A new study shows that broadband deployment is heading south after years of rapid growth. And congressional investigators have released new evidence of political interference and possible legal violations in the FCC’s rule-making.

The FCC enacted this historic blunder on a partisan 3-2 vote. Dissenting Republicans Mike O’Rielly and Ajit Pai warned that bureaucratic costs plus uncertainty about future enforcement would discourage Internet service providers from costly build-outs. Mr. Wheeler promised to exercise “forbearance” from the most onerous of the traditional phone rules.

Now broadband providers are the ones forbearing—from investment. Capital expenditures by Internet service providers rose by 8.7% in 2013, according to the U.S. Telecom Association. Then investment slowed to 4% growth in 2014 as the FCC considered new rules. Economist Hal Singer now reports that in 2015 industry capital expenditures declined by 0.4%.

Commissioner Pai predicted that the FCD would have “a roving mandate to review business models and upend pricing plans that benefit consumers.” That seems to be what is happening.

For example T-Mobile ’s Binge On program has been hauled in for a review. Binge On, according to the Wall Street Journal, gives customers the ability to decode stream videos without having this be factored into their data usage. What's wrong with that?

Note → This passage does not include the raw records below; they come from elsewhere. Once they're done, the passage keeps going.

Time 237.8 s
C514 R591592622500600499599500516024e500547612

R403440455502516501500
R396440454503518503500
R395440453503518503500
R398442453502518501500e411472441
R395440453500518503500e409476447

Appalled at the idea that businesses and their customers would decide which pricing plans are acceptable—rather than letting federal bureaucrats set the terms—so-called Net Neutrality activists now “claim that letting consumers watch online video for free is ‘discriminatory,’ ‘limits user choice,’ and ‘stifles free expression,’” reports Mr. Pai. “Some even argue that such a practice, known as zero-rating, is a human rights violation!,” he adds.

The government is now positively honeycombed with regulations that reduce our choices in matters small and large. I'd like to think that the next president will reverse these regulations.

So all this depends on what happens in November.